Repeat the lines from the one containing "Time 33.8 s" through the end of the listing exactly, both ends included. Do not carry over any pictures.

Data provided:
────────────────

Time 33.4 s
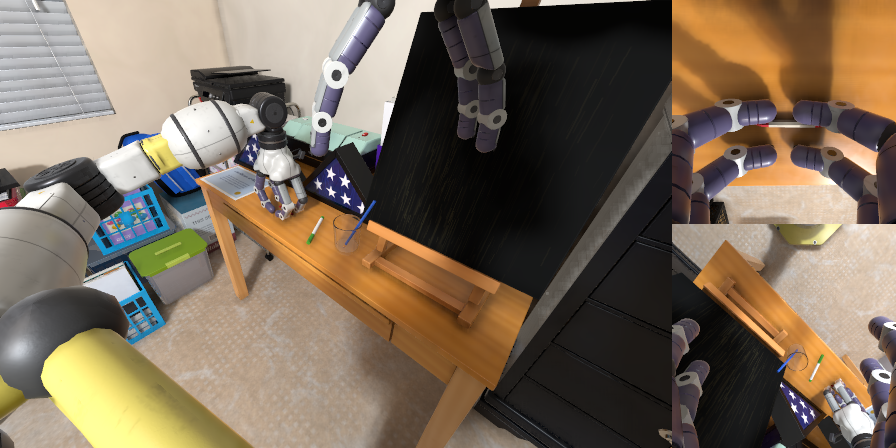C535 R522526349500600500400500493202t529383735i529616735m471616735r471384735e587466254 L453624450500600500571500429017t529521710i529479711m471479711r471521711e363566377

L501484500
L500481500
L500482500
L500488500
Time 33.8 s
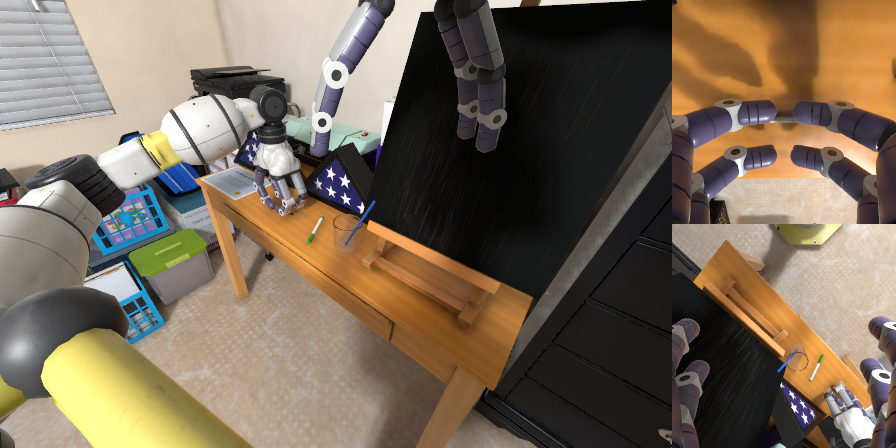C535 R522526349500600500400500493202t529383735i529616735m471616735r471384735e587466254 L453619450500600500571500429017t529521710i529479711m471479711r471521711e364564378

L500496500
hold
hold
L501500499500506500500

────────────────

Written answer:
Time 33.8 s
C535 R522526349500600500400500493202t529383735i529616735m471616735r471384735e587466254 L453619450500600500571500429017t529521710i529479711m471479711r471521711e364564378

L500496500
hold
hold
L501500499500506500500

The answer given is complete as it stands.